Introduction

I am currently conducting research activities under the theme of "How to enjoy my work?" I think that collecting word-of-mouth information of companies will give me some hints, so I will try to analyze the data!

environment

macOS Mojave
Python 3.7.4
Google Chrome 79.0.3945.79
ChromeDriver 79.0.3945.36
selenium 3.141.0
mecab-python3 0.996.2

Scraping

Review the scraping precautions before implementing. List of precautions for web scraping --Qiita

Refer to the following articles to prepare the necessary tools. Complete automatic operation of Chrome with Python + Selenium-Qiita

Collect reviews from job change sites. The code is here

Morphological analysis

Refer to the following articles to prepare the necessary tools. Use mecab on Mac. --Qiita

Run the code below to share the reviews.

`KeitaisoKaiseki.py`


# coding: utf-8
import MeCab

mecab = MeCab.Tagger ('-d /usr/local/lib/mecab/dic/mecab-ipadic-neologd')

INPUT_FILE_PATH = "./scraping.csv"
OUTPUT_FILE_PATH = "./mecab.txt"

with open(INPUT_FILE_PATH) as f:
    text = f.read()

# mecab.parse('')#Prevent strings from being GC
node = mecab.parseToNode(text)
while node:
    #Get the word
    word = node.surface
    #Get part of speech
    pos = node.feature.split(",")[1]
    tmp_str = '{0} , {1}\n'.format(word, pos)

    with open(OUTPUT_FILE_PATH, mode='a') as f:
        f.write(tmp_str)
    
    #Advance to the next word
    node = node.next

If this is left as it is, all the words will be meaningless such as particles, so extract the part of speech that seems to have meaning as a word.

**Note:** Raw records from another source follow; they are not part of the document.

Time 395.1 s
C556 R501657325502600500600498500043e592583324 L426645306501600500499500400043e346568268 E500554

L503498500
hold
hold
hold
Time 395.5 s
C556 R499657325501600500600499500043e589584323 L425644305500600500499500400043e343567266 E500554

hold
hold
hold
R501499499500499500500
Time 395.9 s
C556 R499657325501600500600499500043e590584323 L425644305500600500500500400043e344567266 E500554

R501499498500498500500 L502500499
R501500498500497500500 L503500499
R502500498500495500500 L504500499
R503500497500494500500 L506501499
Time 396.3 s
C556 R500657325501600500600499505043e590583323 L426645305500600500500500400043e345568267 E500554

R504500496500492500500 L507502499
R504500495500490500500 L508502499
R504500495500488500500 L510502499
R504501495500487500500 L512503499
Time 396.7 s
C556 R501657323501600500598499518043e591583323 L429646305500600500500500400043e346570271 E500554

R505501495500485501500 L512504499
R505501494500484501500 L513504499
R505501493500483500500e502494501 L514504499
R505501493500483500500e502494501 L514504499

$ grep -e "noun" -e "verb" -e "adjective" mecab.txt | grep -v "代noun" | cut -d',' -f 1 > mecab_edited.txt

Word cloud

Word cloud is used to visualize the frequency of appearance of shaped reviews. Implement by referring to the following article.

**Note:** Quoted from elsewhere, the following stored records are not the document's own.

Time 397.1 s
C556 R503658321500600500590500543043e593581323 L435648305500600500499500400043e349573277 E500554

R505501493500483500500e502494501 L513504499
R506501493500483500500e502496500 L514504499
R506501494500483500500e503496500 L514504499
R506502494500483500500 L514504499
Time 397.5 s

Text mining with Python (2) Visualization with Word Cloud --Qiita

`WordCloud.py`


# coding: utf-8
from wordcloud import WordCloud

FONT_PATH = "/System/Library/Fonts/Hiragino Horn Gothic W9.ttc"

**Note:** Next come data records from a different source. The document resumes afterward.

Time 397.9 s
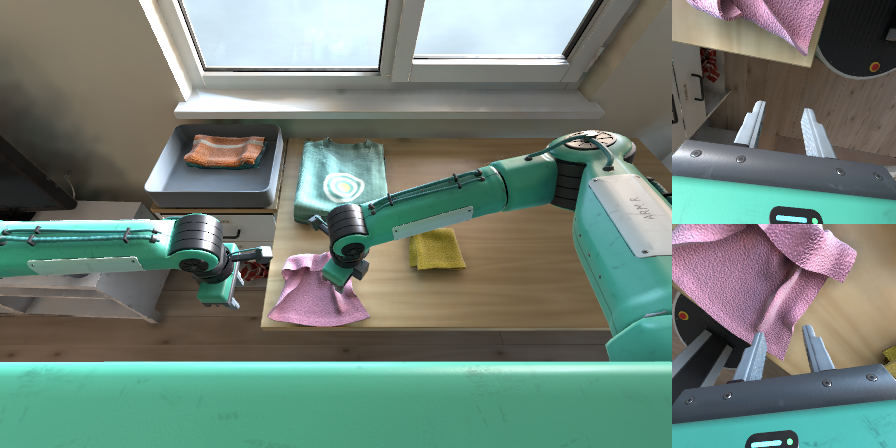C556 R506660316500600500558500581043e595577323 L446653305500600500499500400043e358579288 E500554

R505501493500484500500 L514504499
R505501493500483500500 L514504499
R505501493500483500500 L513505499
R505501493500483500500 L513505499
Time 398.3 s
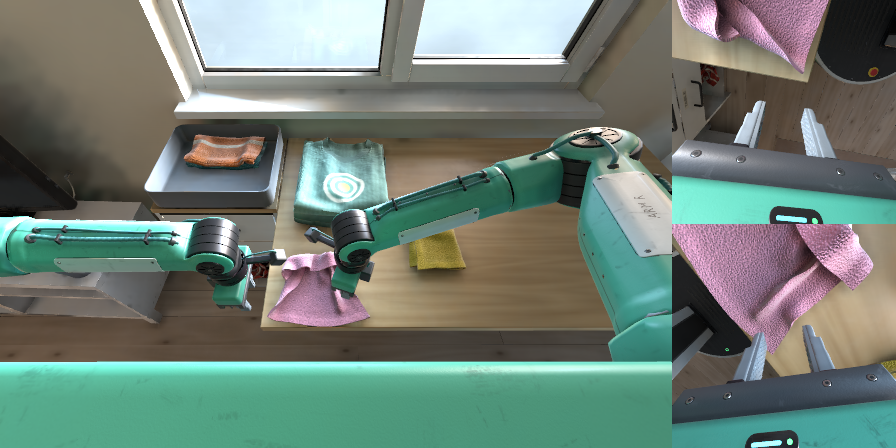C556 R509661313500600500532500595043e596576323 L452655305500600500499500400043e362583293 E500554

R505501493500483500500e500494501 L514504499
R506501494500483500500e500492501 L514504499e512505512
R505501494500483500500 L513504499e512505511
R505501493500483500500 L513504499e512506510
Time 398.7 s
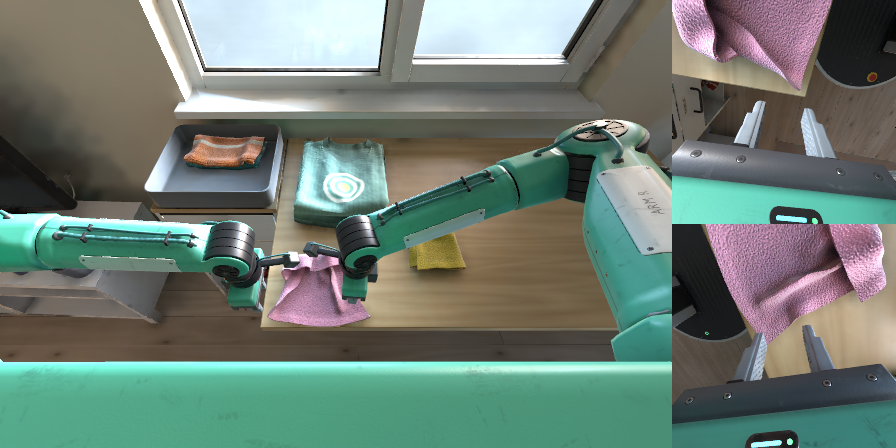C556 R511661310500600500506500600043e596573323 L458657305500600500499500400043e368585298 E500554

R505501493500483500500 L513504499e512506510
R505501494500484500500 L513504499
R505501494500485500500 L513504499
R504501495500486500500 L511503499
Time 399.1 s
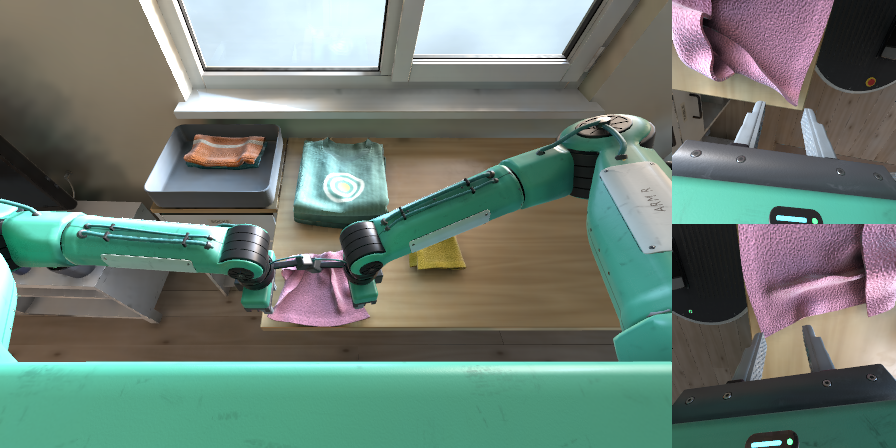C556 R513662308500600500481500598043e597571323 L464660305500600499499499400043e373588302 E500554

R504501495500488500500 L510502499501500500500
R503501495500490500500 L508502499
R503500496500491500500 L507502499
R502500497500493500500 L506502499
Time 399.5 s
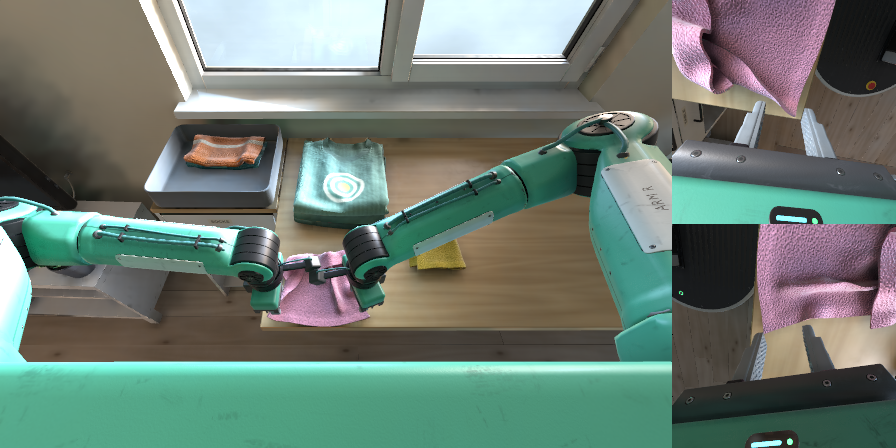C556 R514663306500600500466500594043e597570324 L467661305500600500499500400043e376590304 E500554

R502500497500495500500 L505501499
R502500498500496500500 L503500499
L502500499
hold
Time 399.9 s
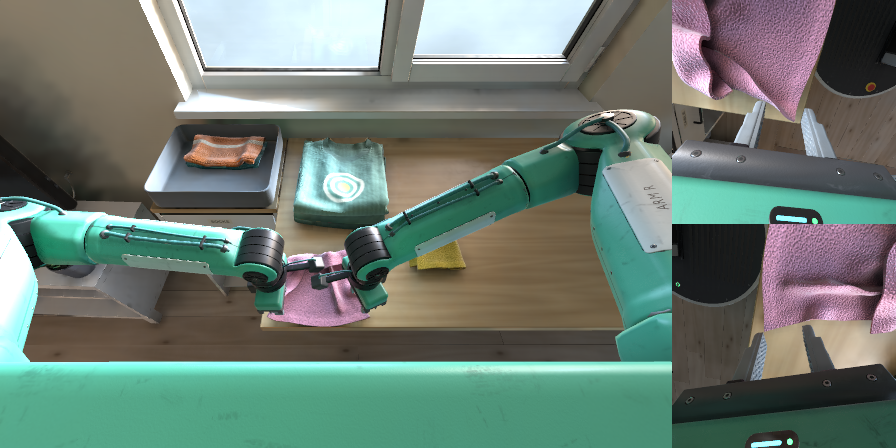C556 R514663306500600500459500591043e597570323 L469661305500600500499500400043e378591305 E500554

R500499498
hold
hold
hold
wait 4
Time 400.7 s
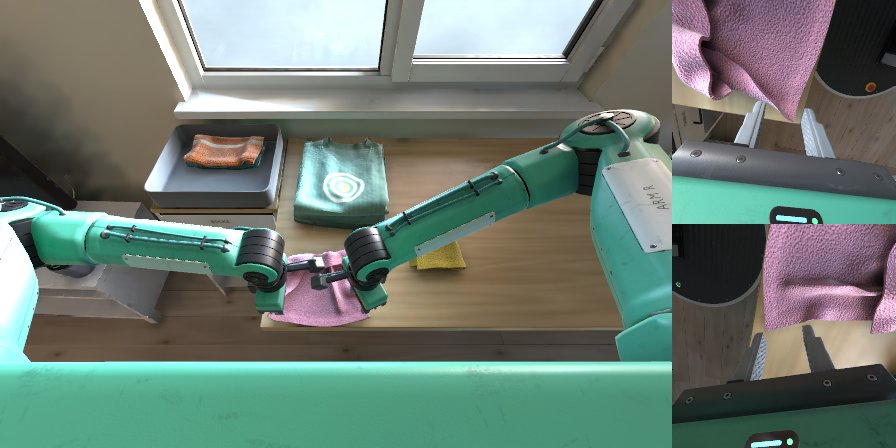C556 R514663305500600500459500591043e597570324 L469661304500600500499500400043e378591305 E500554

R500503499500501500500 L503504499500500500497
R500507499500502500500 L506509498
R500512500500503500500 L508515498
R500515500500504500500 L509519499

INPUT_FILE_PATH = "./mecab_edited.txt"
OUTPUT_FILE_PATH = "./wordcloud.png "

with open(INPUT_FILE_PATH) as f:
    text = f.read()

stop_words = ["From the output image", "I want to remove", "Word", "Please set"]

wordcloud = WordCloud(background_color="white",
    font_path=FONT_PATH,
    width=800,height=600,
    stopwords=set(stop_words)).generate(text)  

wordcloud.to_file(OUTPUT_FILE_PATH)

Since there is still noise, "Stop words unnecessary words [https://qiita.com/Hironsan/items/2466fe0f344115aff177#%E3%82%B9%E3%83%88%E3%83%83%E3" Register with% 83% 97% E3% 83% AF% E3% 83% BC% E3% 83% 89% E3% 81% AE% E9% 99% A4% E5% 8E% BB) → Word cloud generation ”, Repeat until you get results that you can analyze.

And the following image was obtained. It was generated from the word of mouth of a certain IT company.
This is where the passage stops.